Smetana (dairy product)
Smetana is a range of sour creams from Central and Eastern Europe. It is a dairy product produced by souring heavy cream. It is similar to crème fraîche (28% fat), but nowadays mainly sold with 10% to 30% milkfat content depending on the country. Its cooking properties are different from crème fraîche and the lighter sour creams sold in the US, which contain 12 to 16% butterfat. It is widely used in cooking and baking.
Smetana is widely used in many Central and Eastern European cuisines: in appetizers, main courses, soups and desserts. For example, it may be blended with soups, vegetable and meat dishes, or cole slaw; served with pelmeni, dumplings, or pierogi; or used as a filling in savoury pancakes. Smetana can be blended to a Liptauer-like cheese spread with cottage cheeses, onions, paprika and other spices, eaten with bread. It is often used in cooking, as it is high enough in fat not to curdle at higher temperatures. It is used in the preparation of meat or vegetable stews and casseroles, or other dishes that require a long cooking time in the oven. Smetana does not melt in the oven and it does not soak the whole dish like crème fraîche. Hungarian cooks use it as an ingredient in sauces such as paprikas and in recipes such as ham-filled crepes (palacsinta). The current trend to reduce fat content of the milk products has caused the taste and consistency of many milk products to deteriorate. To imitate Hungarian-style cooking and the use of smetana (called tejföl in Hungarian), Hungarian cookbooks recommend using Western sour cream mixed with heavy whipping cream (38–40% milkfat). Homogenization breaks the fat into smaller sizes. Smetana is not homogenized.
In Central European countries, such as Czech Republic, the word Smetana (Cream) is used as follows:
Smetana is a dairy product, it is the fattest part of the milk, which is deposited on its surface. Smetana is produced by skimming or other ways and the shops sell it either as sweet or sour (in a number of languages Russian term originally used smetana just for sour cream). Containing at least 10% fat. Smetana, which has at least 30% fat, is called Smetana ke šlehání (whipping cream) and is used for the production of Šlehačka (whipped cream). Is a subset of high-fat cream with at least 35% fat. So in modern language understanding the word Smetana means different kinds of dairy products, does not translate as sour cream, which in Czech would be called kysaná smetana or zakysaná smetana.
In Ukrainian, Belarusian, Polish, and Russian cuisines, sour cream is often added to borscht and other soups, and is used as a condiment for dumplings, such as vareniki, pierogi, and pelmeni. It used in gravies served with Bohemian (Czech) cuisine, such as the marinated beef Svíčková, somewhat similar to German Sauerbraten except for the added sour cream.

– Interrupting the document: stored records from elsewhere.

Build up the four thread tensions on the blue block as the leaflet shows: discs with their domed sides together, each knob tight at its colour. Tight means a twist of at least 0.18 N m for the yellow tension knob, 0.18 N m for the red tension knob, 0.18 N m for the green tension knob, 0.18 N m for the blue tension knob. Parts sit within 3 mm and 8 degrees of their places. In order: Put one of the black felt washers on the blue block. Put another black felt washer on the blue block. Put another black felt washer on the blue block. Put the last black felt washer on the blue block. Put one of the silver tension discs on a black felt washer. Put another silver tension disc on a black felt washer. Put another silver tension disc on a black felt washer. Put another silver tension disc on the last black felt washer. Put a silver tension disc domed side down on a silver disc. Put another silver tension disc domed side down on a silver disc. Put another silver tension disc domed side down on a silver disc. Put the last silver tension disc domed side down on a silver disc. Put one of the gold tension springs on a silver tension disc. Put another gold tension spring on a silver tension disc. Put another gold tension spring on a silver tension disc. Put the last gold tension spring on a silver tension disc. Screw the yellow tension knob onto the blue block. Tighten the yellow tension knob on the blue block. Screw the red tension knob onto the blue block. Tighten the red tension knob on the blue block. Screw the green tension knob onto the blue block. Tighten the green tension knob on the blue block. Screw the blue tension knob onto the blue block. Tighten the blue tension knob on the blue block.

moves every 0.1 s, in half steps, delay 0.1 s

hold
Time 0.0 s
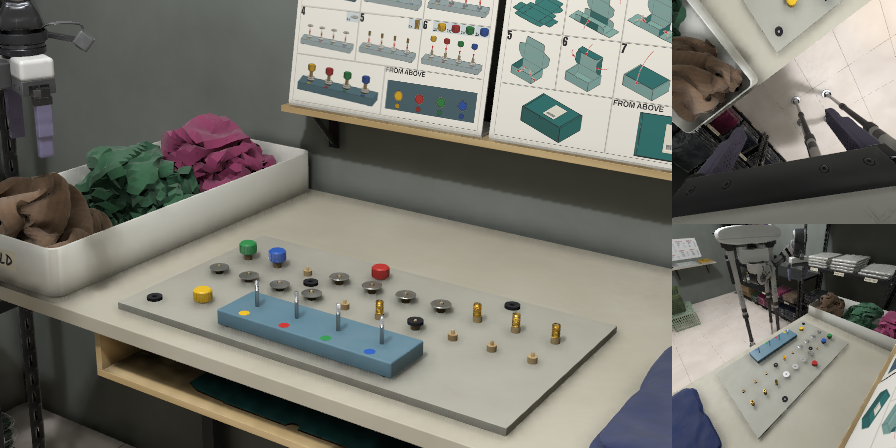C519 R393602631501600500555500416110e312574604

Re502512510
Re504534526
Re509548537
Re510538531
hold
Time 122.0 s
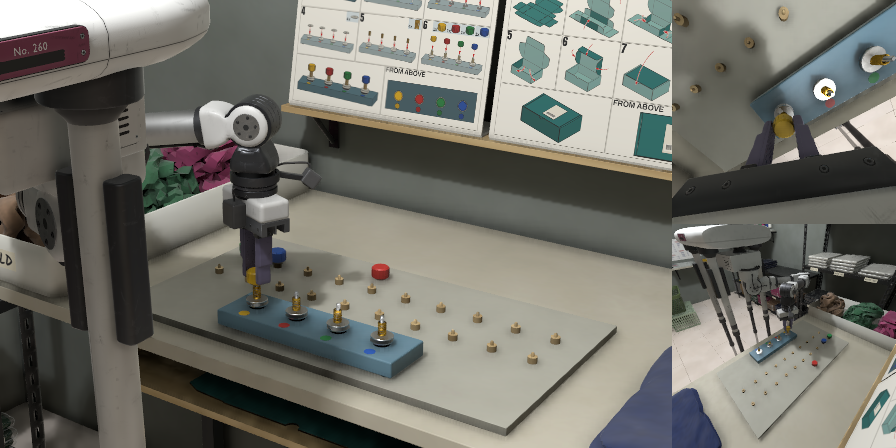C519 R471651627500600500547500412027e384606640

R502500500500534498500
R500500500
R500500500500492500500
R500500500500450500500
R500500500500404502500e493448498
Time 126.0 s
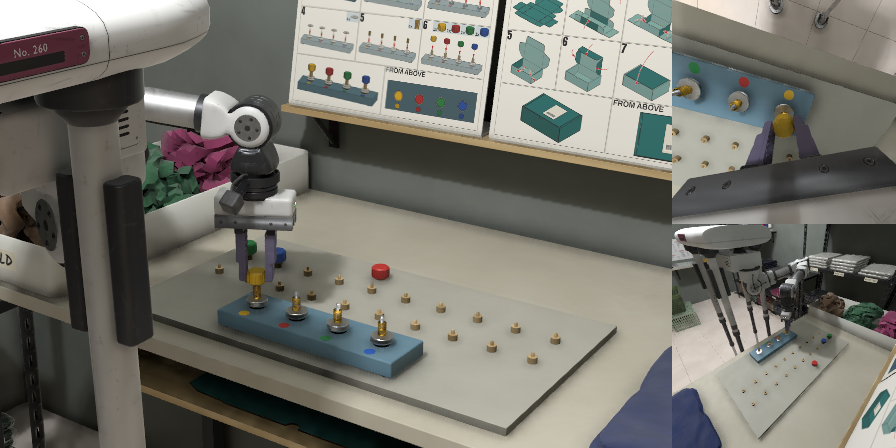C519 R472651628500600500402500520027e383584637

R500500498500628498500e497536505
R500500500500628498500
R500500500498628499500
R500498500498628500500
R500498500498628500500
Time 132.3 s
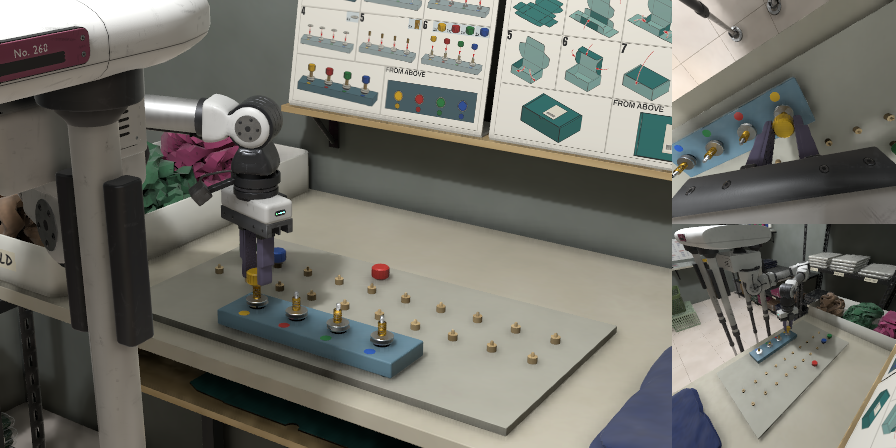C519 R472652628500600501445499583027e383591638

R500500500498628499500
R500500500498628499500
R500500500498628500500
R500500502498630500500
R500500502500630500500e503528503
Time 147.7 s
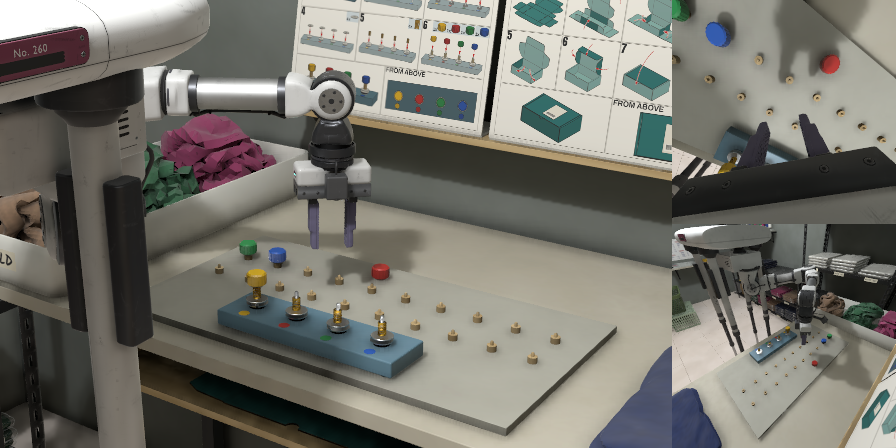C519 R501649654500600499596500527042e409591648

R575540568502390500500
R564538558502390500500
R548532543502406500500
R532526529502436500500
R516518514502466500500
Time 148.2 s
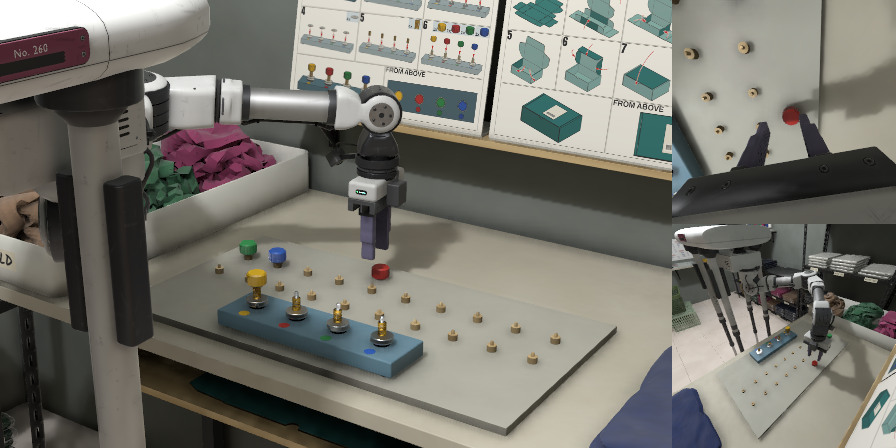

When comparing brands or suppliers of smetana, the Polish and Russian practice is to compare the fat content of the varieties. Fat content can range from 10% (runny) to 70% (thick). The most common supermarket smetanas are 10 to 40% fat (milk fat only for an authentic product). Addition of thickeners such as gelatine is not forbidden by relevant regulations, so today one hardly can find real, thickener-free smetana in an ordinary shop, which is regarded by discriminate buyers as cheating and the product is considered substandard and unsuitable for culinary use, since some recipes are easily spoiled by the presence of a thickener. Farmer's smetana should be used instead.